Da fragt man sich schon, wie offen der Umgang mit dem Thema Homosexualität in der Opernwelt eigentlich ist. Der Blogger Johannes Kram hat eine gepfefferte (analytische) Büning-Replik veröffentlicht unter dem Titel „Die Verschwörung der Opernschwulen“ und gezeigt, dass es hier um knallharte Machtpolitik geht, die sich hinter einer schöngeistigen Feuilletonfassade versteckt. Und es geht um ideologische Grundsätze: Indem man manchen Themen keine Plattform gibt, verschafft man entsprechenden Gruppen keine Sichtbarkeit. Und wenn, dann nur eine negative, vor der man sich fürchten muss!

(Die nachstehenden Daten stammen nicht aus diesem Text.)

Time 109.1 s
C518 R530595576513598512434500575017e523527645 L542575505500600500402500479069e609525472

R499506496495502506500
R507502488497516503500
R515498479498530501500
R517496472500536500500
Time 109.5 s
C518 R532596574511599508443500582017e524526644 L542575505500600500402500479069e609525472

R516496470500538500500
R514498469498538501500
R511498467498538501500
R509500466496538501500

Unlängst brannte die Diskussion abermals auf, als ZEIT-Opernkritikern Christine Lemke-Matwey das komplette Kreativteam der Eduard II-Premiere an der Deutschen Oper Berlin „outete“ und beklagte, dass nicht mal Schwule selbst in der Lage seien, ein schwules Sujet künstlerisch wertvoll auf die Opernbühne zu bringen. Mit dem Verweis: Da sollten die Operntunten doch lieber Musik auf einer Gay Cruise im Mittelmeer machen, statt Staatssubventionen zu vergeuden. Es hagelte Proteste, u. a. vom Deutschen Bühnenverein. Aber war der satirisch zugespitzte Artikel von Lemke-Matwey wirklich homophob? Geht es nicht auch um homosexuelle Souveränität im Umgang mit Kritik?

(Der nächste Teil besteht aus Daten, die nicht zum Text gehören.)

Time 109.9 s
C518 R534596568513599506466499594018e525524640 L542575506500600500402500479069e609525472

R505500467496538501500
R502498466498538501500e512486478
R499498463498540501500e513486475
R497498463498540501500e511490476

Und wie homophob sind schwule Kritiker selbst, wenn sie sich lautstark über zu viel Cross-dressing und nackte Männerhaut in Inszenierungen von Barrie Kosky an der Komischen Oper Berlin beklagen oder wenn sie ihrerseits Eduard II verteufen? Wer darf da im aktuellen gesellschaftlichen Klima wie über wen sprechen? Frau Lemke-Matwey sagt selbst, sie habe das Gefühl, dass sich linker wie rechter wie schwuler Diskurs derzeit auf eine höchst ungute Art gegenseitig verstärken. „Humor wird da ebenso wenig verlangt wie freies Denken.“

Über all diese Aspekte diskutieren wir im Rahmen der Siegfried-Wagner-Ausstellung mit Johannes Kram (Nollendorfblog), dem Opernkritiker Manuel Brug (Die Welt) und mit Christine Lemke-Matwey (Die Zeit) selbst. Hat sich das Klima in den letzten Jahren verändert, wie steht das deutsche Feuilleton im internationalen Vergleich da und gibt’s inzwischen mehr offen schwul-lesbische oder Trans* Künstler_innen im Opernbetrieb? Wieso kann ein Stardirigent wie Christian Thielemann nicht über deine sexuelle Orientierung und über seinen Lebenspartner in Interviews sprechen? Schadet ein „Outing“ nach wie vor einer Karriere im wertkonservativen Klassikbetrieb? Wieso sind ausgerechnet hochgebildete elitäre Opernfans (und Opernkritiker_innen) so reaktionär?

Die Moderation übernimmt Kurator Dr. Kevin Clarke; Fragen des Publikums sind erwünscht.